Smith and Galen challenged the decision on free-exercise grounds. The case went through the Oregon courts, with its supreme court deciding that the petitioners were entitled to unemployment benefits. When the case first came to the U.S. Supreme Court, it was sent back to Oregon so that state courts could decide whether sacramental use of peyote was in fact proscribed by the state's controlled-substance law—a matter disputed by the parties. The Oregon Supreme Court held that the petitioners' apparently religiously inspired use of peyote did indeed fall within the prohibition of the Oregon statute, which "makes no exception for the sacramental use" of the drug.

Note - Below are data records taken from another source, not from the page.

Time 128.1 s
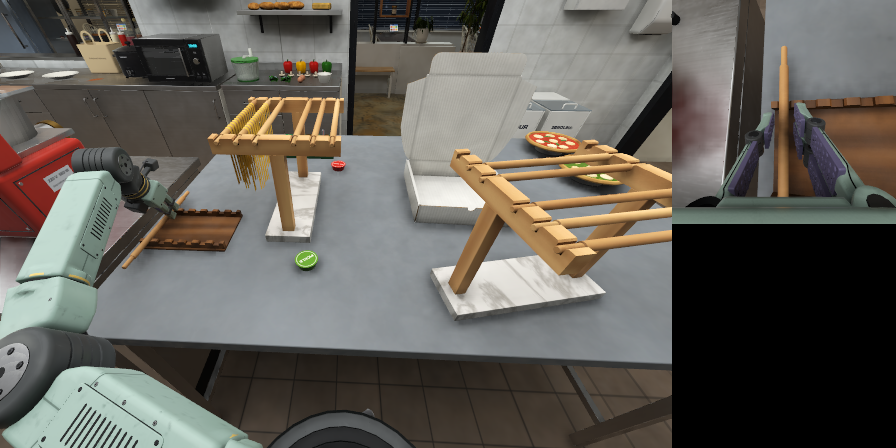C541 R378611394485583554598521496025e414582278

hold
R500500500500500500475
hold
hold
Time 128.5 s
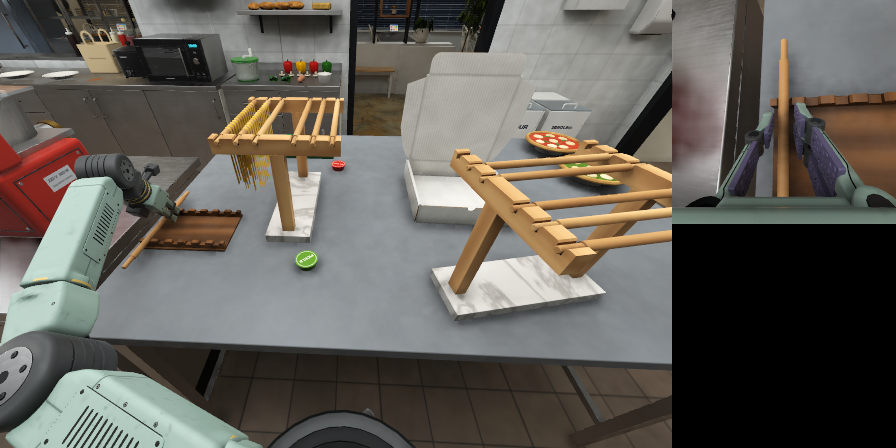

That court then concluded that this prohibition violated the free-exercise provision, and that the petitioners were therefore entitled to unemployment compensation. On appeal, the U.S. Supreme Court reversed this judgment: "[A]n individual's religious beliefs [do not] excuse him from compliance with an otherwise valid law prohibiting conduct that the State is free to regulate." (A year later the Oregon legislature voted to change the law so that such persons as Alfred Smith and Galen Black would be eligible for unemployment benefits; see note 8 in the opinions.)

The case produced three opinions—Scalia's, for the Court, expressing the views of five members; Justice Sandra Day O'Connor's, concurring in the judgment but disagreeing with the Court's jurisprudence; and Justice Harry Blackmun's, in dissent. All three are presented here.

The decision in Smith was sharply criticized by groups and individuals ordinarily on opposite sides of the theological and political spectrum. Both religious liberals (the National Council of Churches) and religious conservatives (including Richard John Neuhaus, editor of First Things) faulted Scalia's opinion, as did both the American Jewish Committee, sponsor of Commentary, and the liberal American Jewish Congress. The American Civil Liberties Union, People for the American Way, and the American Humanist Association denounced the decision. Joining them were constitutional lawyers normally not aligned with their positions, such as Michael McConnell of the University of Chicago Law School. For negative evaluations of Smith, see Edward McGlynn Gaffney, Douglas Laycock, and Michael W. McConnell, "An Open Letter to the Religious Community," First Things, March 1991. For a view substantially in agreement with Justice Scalia's opinion, see Gerard V. Bradley, "Beguiled: Free Exercise Exemptions and the Siren Song of Liberalism," Hofstra Law Review 20 (1991): 245. By the spring of 1993, legislation to restore the conduct exemption to free-exercise jurisprudence seemed a strong possibility. Also in 1993, the Court explicitly reaffirmed the Smith decision in Church of the Lukumi v. Hialeah.

Participating in Employment Division v. Smith, decided April 17, 1990, were Chief Justice William H. Rehnquist and Associate Justices Harry A. Blackmun, William J. Brennan, Jr., Thurgood Marshall, Sandra Day O'Connor, Lewis F. Powell, Jr., Antonin Scalia, John Paul Stevens, and Byron R. White.